The novel PLGA based polymer blend was made from blending PLGA with varying compositions of the triblock co-polymer PLGA-PEG-PLGA. These blends were subsequently used in the fabrication of lysozyme and dexamethasone loaded microspheres.

Blending of the triblock copolymer with PLGA resulted in a reduction of the glass transition temperature (36.1ºC against 59.7ºC) and an increased mechanical strength (25.25 ± 1.26MPa against 0.26 ± 0.05MPa) for PLGA and 30% triblock w/w microspheres respectively. An incremental increase in the triblock composition within the Triblock/PLGA blends resulted in a corresponding reduction in glass transition temperature of the microspheres.

Varying the triblock composition within the microspheres showed no significant effect on entrapment efficiency (EE) of lysozyme (protein) and dexamethasone (drug) within fabricated microspheres (EE ~ 60% for and 75% for loading weight 5% w/w for lysozyme and dexamethasone microspheres respectively). Controlled release experiments showed incorporation of the triblock increased the burst release of the protein and drug molecules from the microspheres and improved their release kinetics, with zero-order release profile (post burst phase) observed at a triblock composition of 30% w/w. A positive correlation between the amount of triblock within the triblock / PLGA blend and the rate of protein and drug release was also observed.
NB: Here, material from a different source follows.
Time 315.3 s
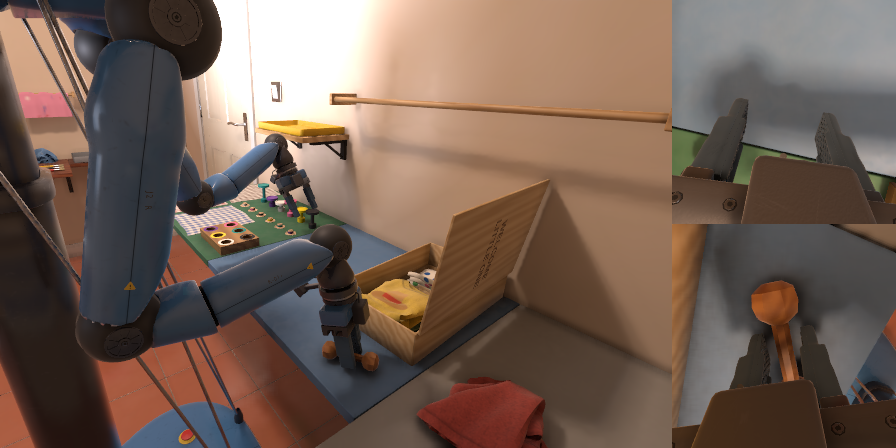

The induction of osteogenesis and chondrogenesis within stem cells seeded on dexamethasone and ascorbate phosphate, and TGF-β3 loaded scaffolds was successfully demonstrated. Zonal release of TGF-β3 and BMP4 proteins from a bilayered scaffold was also demonstrated. However experiments conducted to demonstrate the tissue zonation within a bone cartilage bilayered construct developed from embryonic stem cell seeded TGF-β3 and BMP4 loaded bilayered scaffolds yielded inconclusive data.

These results suggests that protein and drug loaded injectable microspheres for tissue engineering applications can be formed from triblock/PLGA blends, and that by varying the triblock composition, the temperature at which the microspheres form scaffolds, the release kinetics and the mechanical strength of the resulting scaffolds can be controlled.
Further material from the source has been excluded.